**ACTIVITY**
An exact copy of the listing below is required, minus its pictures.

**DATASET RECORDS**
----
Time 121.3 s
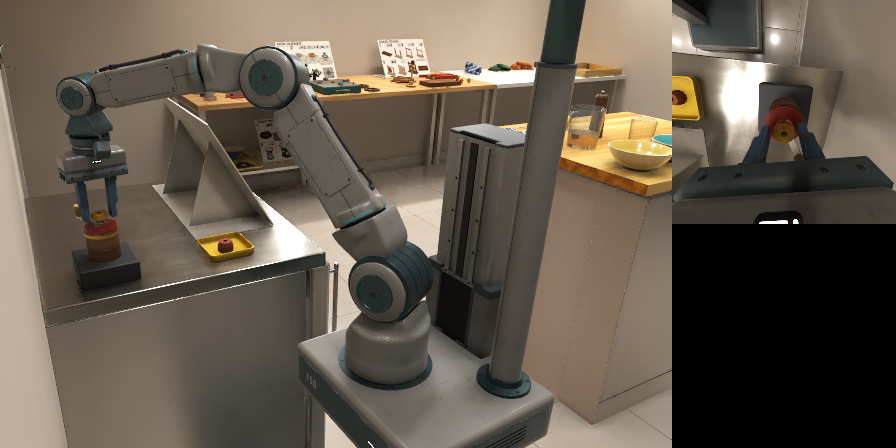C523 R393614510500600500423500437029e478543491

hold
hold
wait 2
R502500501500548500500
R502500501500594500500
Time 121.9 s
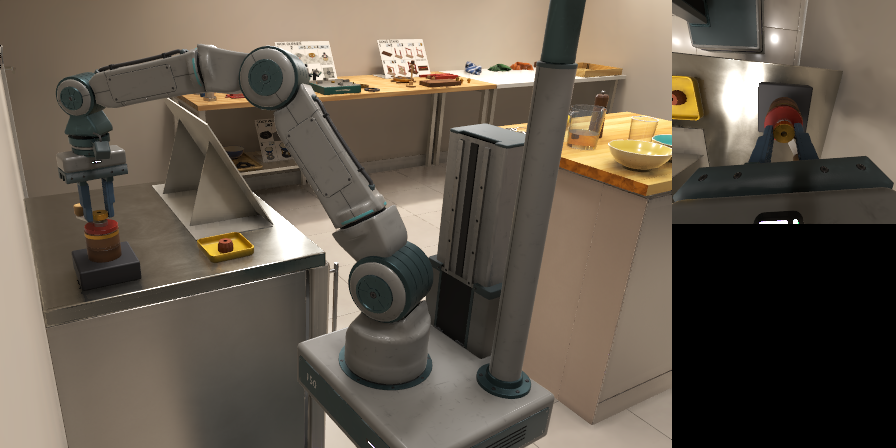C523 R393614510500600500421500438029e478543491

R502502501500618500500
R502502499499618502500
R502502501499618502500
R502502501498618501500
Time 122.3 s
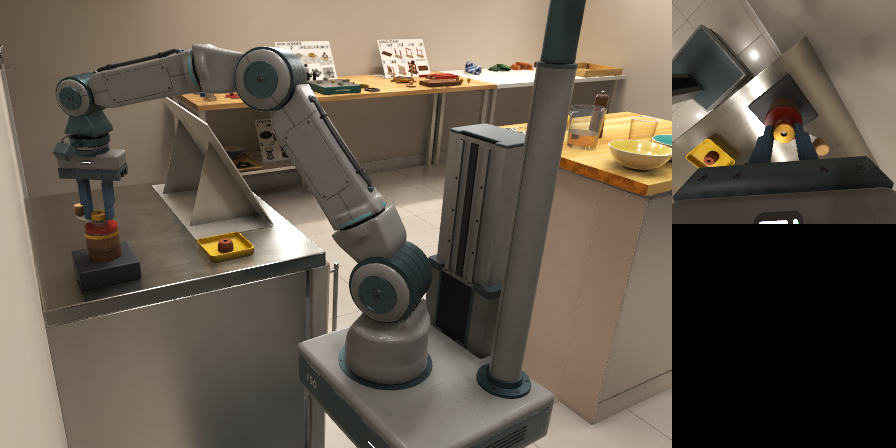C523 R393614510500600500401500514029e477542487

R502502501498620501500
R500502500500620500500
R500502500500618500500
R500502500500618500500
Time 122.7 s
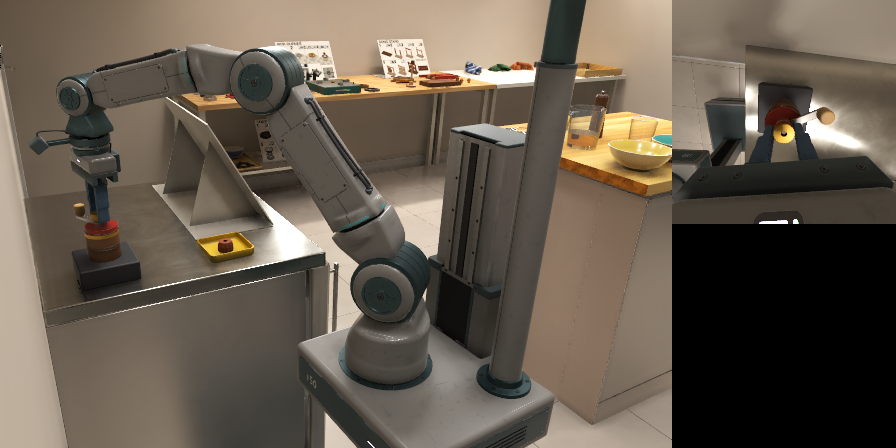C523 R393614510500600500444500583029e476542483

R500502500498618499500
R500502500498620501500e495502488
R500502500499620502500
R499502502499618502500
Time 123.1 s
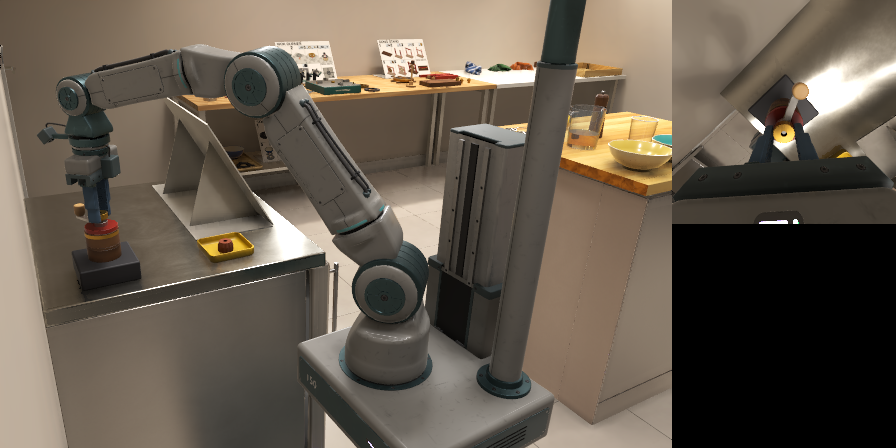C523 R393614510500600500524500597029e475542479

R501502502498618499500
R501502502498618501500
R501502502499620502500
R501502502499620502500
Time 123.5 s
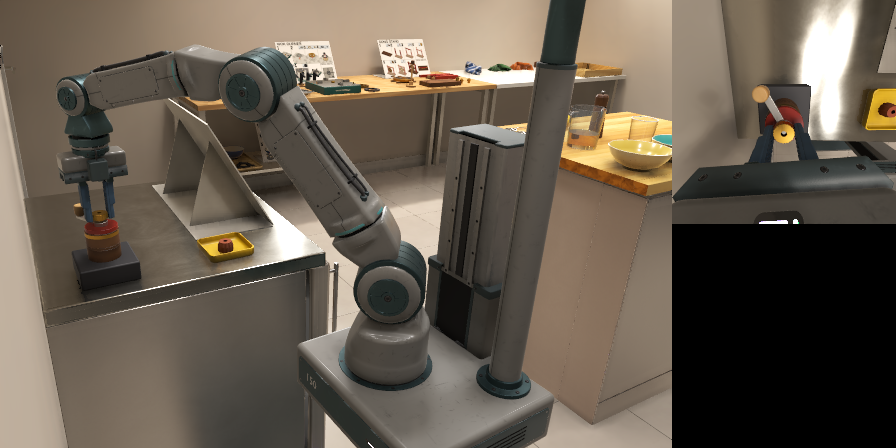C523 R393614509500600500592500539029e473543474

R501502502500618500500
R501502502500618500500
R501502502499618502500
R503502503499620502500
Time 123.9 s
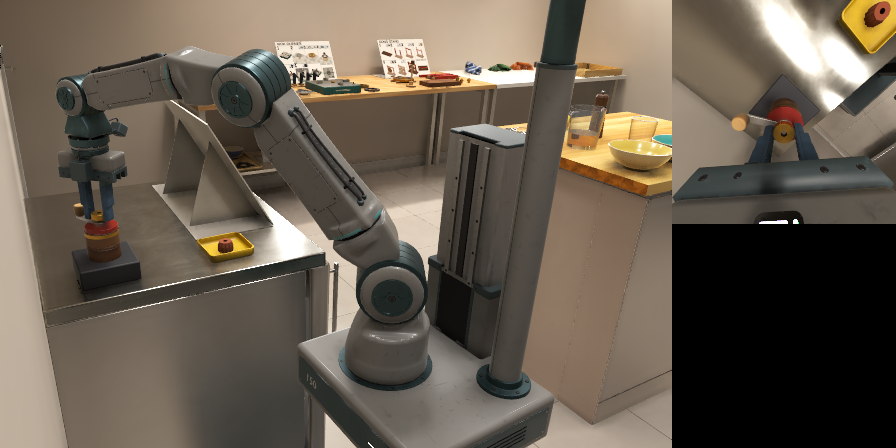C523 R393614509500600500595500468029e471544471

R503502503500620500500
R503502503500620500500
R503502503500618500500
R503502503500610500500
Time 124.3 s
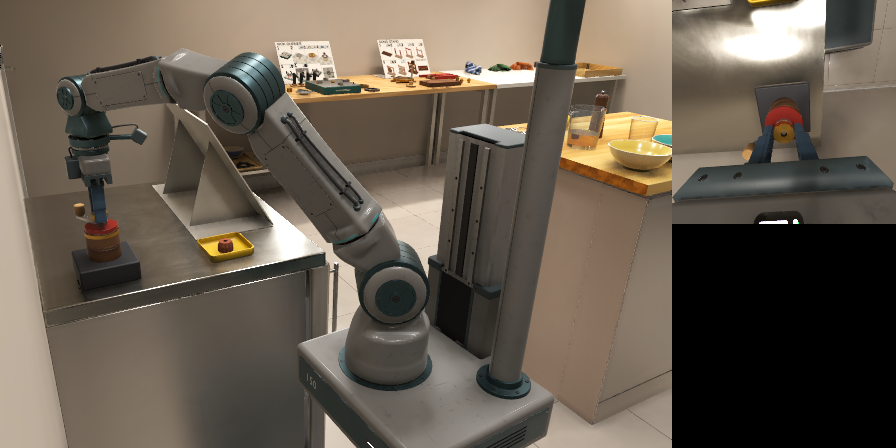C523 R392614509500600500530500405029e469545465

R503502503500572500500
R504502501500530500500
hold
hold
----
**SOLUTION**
Time 121.3 s
C523 R393614510500600500423500437029e478543491

hold
hold
wait 2
R502500501500548500500
R502500501500594500500
Time 121.9 s
C523 R393614510500600500421500438029e478543491

R502502501500618500500
R502502499499618502500
R502502501499618502500
R502502501498618501500
Time 122.3 s
C523 R393614510500600500401500514029e477542487

R502502501498620501500
R500502500500620500500
R500502500500618500500
R500502500500618500500
Time 122.7 s
C523 R393614510500600500444500583029e476542483

R500502500498618499500
R500502500498620501500e495502488
R500502500499620502500
R499502502499618502500
Time 123.1 s
C523 R393614510500600500524500597029e475542479

R501502502498618499500
R501502502498618501500
R501502502499620502500
R501502502499620502500
Time 123.5 s
C523 R393614509500600500592500539029e473543474

R501502502500618500500
R501502502500618500500
R501502502499618502500
R503502503499620502500
Time 123.9 s
C523 R393614509500600500595500468029e471544471

R503502503500620500500
R503502503500620500500
R503502503500618500500
R503502503500610500500
Time 124.3 s
C523 R392614509500600500530500405029e469545465

R503502503500572500500
R504502501500530500500
hold
hold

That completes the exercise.